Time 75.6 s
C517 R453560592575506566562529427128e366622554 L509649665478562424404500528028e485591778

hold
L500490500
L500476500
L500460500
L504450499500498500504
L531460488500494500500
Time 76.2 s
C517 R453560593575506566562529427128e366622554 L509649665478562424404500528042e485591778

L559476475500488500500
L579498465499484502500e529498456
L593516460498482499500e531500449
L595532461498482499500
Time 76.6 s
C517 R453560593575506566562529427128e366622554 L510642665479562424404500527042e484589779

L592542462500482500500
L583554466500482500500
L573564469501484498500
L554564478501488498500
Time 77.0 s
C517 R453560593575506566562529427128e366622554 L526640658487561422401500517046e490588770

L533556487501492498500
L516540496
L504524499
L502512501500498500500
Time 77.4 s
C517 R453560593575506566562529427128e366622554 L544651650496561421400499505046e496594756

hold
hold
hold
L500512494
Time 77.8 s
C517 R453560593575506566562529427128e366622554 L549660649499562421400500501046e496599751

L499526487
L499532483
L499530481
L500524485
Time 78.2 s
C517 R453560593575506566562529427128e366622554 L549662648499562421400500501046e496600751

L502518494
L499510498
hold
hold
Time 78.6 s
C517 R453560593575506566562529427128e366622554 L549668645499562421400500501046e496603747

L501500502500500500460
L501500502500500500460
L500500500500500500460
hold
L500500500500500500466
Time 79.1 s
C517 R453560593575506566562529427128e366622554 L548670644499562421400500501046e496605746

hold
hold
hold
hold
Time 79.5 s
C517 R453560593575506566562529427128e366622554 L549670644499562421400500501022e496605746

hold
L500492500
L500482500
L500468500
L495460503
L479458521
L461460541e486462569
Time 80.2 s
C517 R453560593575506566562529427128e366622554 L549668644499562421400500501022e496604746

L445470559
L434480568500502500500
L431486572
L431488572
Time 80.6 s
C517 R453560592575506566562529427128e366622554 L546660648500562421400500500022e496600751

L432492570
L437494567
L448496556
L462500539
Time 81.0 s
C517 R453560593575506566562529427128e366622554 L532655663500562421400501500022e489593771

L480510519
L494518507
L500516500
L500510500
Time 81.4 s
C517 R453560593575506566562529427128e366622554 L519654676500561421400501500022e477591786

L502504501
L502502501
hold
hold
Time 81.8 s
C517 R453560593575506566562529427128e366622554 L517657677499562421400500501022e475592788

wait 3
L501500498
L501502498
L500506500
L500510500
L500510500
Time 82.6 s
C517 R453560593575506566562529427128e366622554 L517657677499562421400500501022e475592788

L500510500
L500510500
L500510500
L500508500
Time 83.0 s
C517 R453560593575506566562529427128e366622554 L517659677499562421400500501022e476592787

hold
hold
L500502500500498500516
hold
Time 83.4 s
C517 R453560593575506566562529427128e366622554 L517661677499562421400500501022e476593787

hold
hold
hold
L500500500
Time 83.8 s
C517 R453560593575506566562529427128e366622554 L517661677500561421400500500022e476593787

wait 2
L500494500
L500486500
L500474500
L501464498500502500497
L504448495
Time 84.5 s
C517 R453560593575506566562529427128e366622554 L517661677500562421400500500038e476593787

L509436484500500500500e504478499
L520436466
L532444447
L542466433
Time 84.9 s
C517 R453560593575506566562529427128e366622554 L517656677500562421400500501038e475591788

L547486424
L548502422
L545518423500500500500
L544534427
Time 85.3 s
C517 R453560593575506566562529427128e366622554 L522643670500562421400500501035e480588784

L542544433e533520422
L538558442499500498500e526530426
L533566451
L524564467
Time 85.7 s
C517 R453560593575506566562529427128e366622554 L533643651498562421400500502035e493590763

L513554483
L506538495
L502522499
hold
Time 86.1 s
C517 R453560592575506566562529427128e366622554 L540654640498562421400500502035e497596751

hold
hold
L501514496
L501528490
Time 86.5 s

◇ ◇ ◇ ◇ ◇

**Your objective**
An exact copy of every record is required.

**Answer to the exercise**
Time 75.6 s
C517 R453560592575506566562529427128e366622554 L509649665478562424404500528028e485591778

hold
L500490500
L500476500
L500460500
L504450499500498500504
L531460488500494500500
Time 76.2 s
C517 R453560593575506566562529427128e366622554 L509649665478562424404500528042e485591778

L559476475500488500500
L579498465499484502500e529498456
L593516460498482499500e531500449
L595532461498482499500
Time 76.6 s
C517 R453560593575506566562529427128e366622554 L510642665479562424404500527042e484589779

L592542462500482500500
L583554466500482500500
L573564469501484498500
L554564478501488498500
Time 77.0 s
C517 R453560593575506566562529427128e366622554 L526640658487561422401500517046e490588770

L533556487501492498500
L516540496
L504524499
L502512501500498500500
Time 77.4 s
C517 R453560593575506566562529427128e366622554 L544651650496561421400499505046e496594756

hold
hold
hold
L500512494
Time 77.8 s
C517 R453560593575506566562529427128e366622554 L549660649499562421400500501046e496599751

L499526487
L499532483
L499530481
L500524485
Time 78.2 s
C517 R453560593575506566562529427128e366622554 L549662648499562421400500501046e496600751

L502518494
L499510498
hold
hold
Time 78.6 s
C517 R453560593575506566562529427128e366622554 L549668645499562421400500501046e496603747

L501500502500500500460
L501500502500500500460
L500500500500500500460
hold
L500500500500500500466
Time 79.1 s
C517 R453560593575506566562529427128e366622554 L548670644499562421400500501046e496605746

hold
hold
hold
hold
Time 79.5 s
C517 R453560593575506566562529427128e366622554 L549670644499562421400500501022e496605746

hold
L500492500
L500482500
L500468500
L495460503
L479458521
L461460541e486462569
Time 80.2 s
C517 R453560593575506566562529427128e366622554 L549668644499562421400500501022e496604746

L445470559
L434480568500502500500
L431486572
L431488572
Time 80.6 s
C517 R453560592575506566562529427128e366622554 L546660648500562421400500500022e496600751

L432492570
L437494567
L448496556
L462500539
Time 81.0 s
C517 R453560593575506566562529427128e366622554 L532655663500562421400501500022e489593771

L480510519
L494518507
L500516500
L500510500
Time 81.4 s
C517 R453560593575506566562529427128e366622554 L519654676500561421400501500022e477591786

L502504501
L502502501
hold
hold
Time 81.8 s
C517 R453560593575506566562529427128e366622554 L517657677499562421400500501022e475592788

wait 3
L501500498
L501502498
L500506500
L500510500
L500510500
Time 82.6 s
C517 R453560593575506566562529427128e366622554 L517657677499562421400500501022e475592788

L500510500
L500510500
L500510500
L500508500
Time 83.0 s
C517 R453560593575506566562529427128e366622554 L517659677499562421400500501022e476592787

hold
hold
L500502500500498500516
hold
Time 83.4 s
C517 R453560593575506566562529427128e366622554 L517661677499562421400500501022e476593787

hold
hold
hold
L500500500
Time 83.8 s
C517 R453560593575506566562529427128e366622554 L517661677500561421400500500022e476593787

wait 2
L500494500
L500486500
L500474500
L501464498500502500497
L504448495
Time 84.5 s
C517 R453560593575506566562529427128e366622554 L517661677500562421400500500038e476593787

L509436484500500500500e504478499
L520436466
L532444447
L542466433
Time 84.9 s
C517 R453560593575506566562529427128e366622554 L517656677500562421400500501038e475591788

L547486424
L548502422
L545518423500500500500
L544534427
Time 85.3 s
C517 R453560593575506566562529427128e366622554 L522643670500562421400500501035e480588784

L542544433e533520422
L538558442499500498500e526530426
L533566451
L524564467
Time 85.7 s
C517 R453560593575506566562529427128e366622554 L533643651498562421400500502035e493590763

L513554483
L506538495
L502522499
hold
Time 86.1 s
C517 R453560592575506566562529427128e366622554 L540654640498562421400500502035e497596751

hold
hold
L501514496
L501528490
Time 86.5 s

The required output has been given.